The beast. Her boot snapped a dried stem of Queen Anne’s Lace. A snort came from a pale muzzle. The tufted end of a long tail swept past her and the chase was on.

She ran crashing through stalks and old leaves and heaped pine cones. Jays screeched. Boggy patches hurled their stench in her way. Shaley ground slipped beneath her soles. The strain of its resistance pushed her heart against her ribs. The shouting of her blood filled her ears.

She came to a pool and circled it looking for tracks. Not a sign of the beast. Not a quarter curve of a hoof-print in the damp rim. She was miles from home and storyless. The beast would never come near her, much less be tamed.

She sat on the fallen trunk of an alder to catch her breath. With a twig, she began to to draw patterns. She made the arcs of cloven hooves in the soft silt. The waves lines of a fine beard. Ribbed stems and the ripples of a lonely pool.

The peaty water settled into stillness. White blobs drew together into long slender reflection: a horn that twisted and tapered to a deadly point. The girl carried on with her art, allowing only her eyes to slide toward the reflection. The grooves on the horn became clear, then a gleaming forelock and fierce white brows.

She added pebbles to her design, and the clustered seed heads of reeds. The beast drew closer. It drank from the pool, turning its reflection into mess of petals.

She kept her head down. Whiskers touched her cheek.  The sweet breath made a cloud over the tree trunk. Water drops fell from the beast’s glistening beard.

She sat back. It laid its head upon her lap and folded its razor-sharp hooves away. Its ears drooped. She smoothed its mane, finer than the silken strands of fire-weed, softer than dandelion clocks. The unicorn crooned a song – a ballad of fear of and freedom and trust. She stored it in her heart alongside the love of her lost mother. Then she slept.

The dawn brought the songs of small birds, and the unicorn rose and left.
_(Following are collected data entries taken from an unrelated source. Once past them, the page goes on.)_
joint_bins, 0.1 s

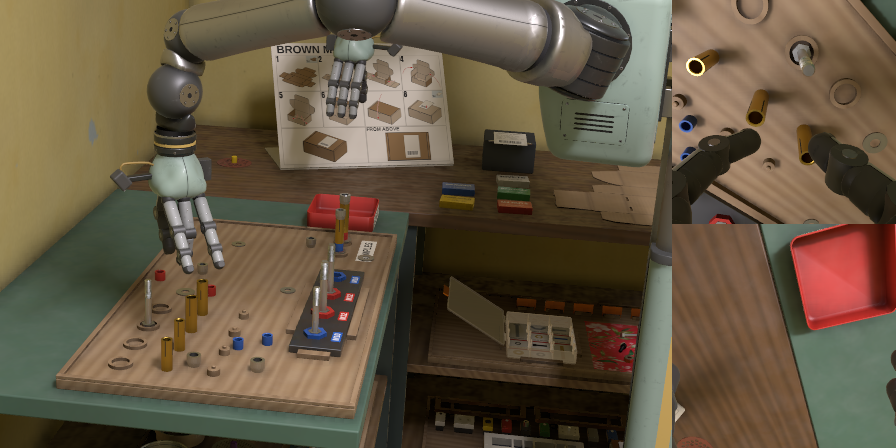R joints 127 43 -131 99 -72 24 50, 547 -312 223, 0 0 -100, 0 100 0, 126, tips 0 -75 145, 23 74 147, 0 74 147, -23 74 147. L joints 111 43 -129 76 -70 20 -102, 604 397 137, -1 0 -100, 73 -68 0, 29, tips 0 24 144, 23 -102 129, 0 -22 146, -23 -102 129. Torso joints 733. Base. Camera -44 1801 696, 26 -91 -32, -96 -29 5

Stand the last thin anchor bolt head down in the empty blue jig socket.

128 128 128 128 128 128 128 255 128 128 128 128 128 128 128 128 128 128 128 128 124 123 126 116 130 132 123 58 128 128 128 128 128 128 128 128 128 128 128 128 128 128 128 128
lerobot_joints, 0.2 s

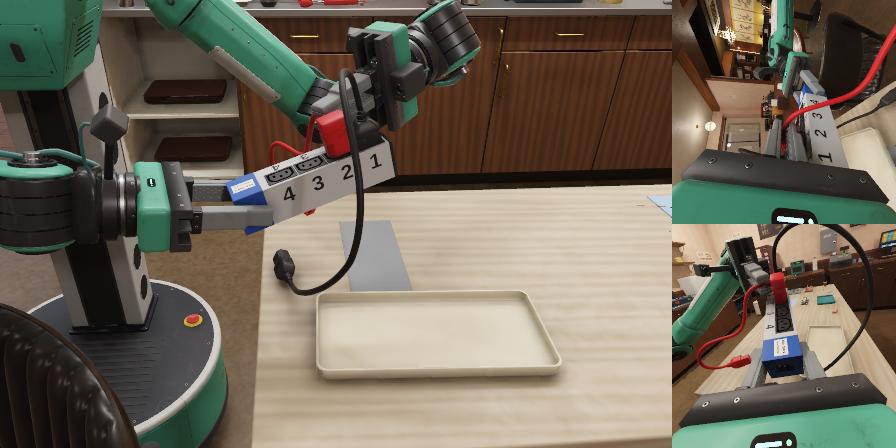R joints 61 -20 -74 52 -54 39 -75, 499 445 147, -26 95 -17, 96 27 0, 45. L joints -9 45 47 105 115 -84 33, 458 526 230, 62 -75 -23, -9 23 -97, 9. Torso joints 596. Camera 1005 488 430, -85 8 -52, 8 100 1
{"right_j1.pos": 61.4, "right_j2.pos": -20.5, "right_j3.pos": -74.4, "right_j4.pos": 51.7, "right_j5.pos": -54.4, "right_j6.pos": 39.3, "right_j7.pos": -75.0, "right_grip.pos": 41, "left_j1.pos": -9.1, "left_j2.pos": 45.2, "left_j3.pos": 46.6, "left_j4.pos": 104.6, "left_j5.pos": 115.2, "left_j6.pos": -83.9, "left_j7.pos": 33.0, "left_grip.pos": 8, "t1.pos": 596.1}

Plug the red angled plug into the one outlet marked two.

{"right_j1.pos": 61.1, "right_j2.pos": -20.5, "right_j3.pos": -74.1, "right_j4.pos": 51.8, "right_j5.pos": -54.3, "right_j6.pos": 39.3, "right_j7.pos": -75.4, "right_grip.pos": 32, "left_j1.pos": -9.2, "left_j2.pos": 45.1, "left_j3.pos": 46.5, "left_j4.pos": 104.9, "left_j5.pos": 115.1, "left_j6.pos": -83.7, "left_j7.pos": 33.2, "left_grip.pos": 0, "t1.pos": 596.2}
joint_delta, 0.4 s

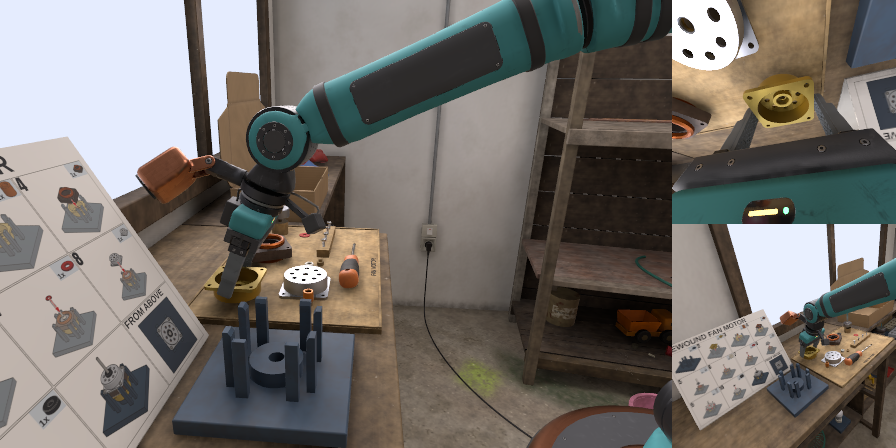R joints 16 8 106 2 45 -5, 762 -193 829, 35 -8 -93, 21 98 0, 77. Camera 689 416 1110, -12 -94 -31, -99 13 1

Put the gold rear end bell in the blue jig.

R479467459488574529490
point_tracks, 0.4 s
When she found her way back to the Tavern, the cattle had long gone. Her father held her tight, his back to the forest.

‘I thought you had died in there. What happened?’

She shook he head, said nothing and embraced him tightly. As for the drover’s lad, she’d thank him next year – if she and her story were still there.

 

The Lord-by-the-Sea squinted at the Pilgrim Woman.

‘You know a great deal about this lass and where she lived – how might that be?’

‘Now that would be telling – and I’ve done with tales for this week,’ she answered, then gave the carter’s boy a wink.

10 thoughts on “The Story Hunt

  1. I absolutely love this and loved the paragraph that begins; ‘By the light of a broad moon’ … ‘Dark and plain were her clothes to slip between the tree trunks…’ Gorgeous and magical.

  2. Magical. I can feel it, smell it, taste it!

    I have so many favourite lines, but I love…
    ‘Sweet, hot breath bloomed into the clearing’. Never thought of a breath ‘blooming’ before.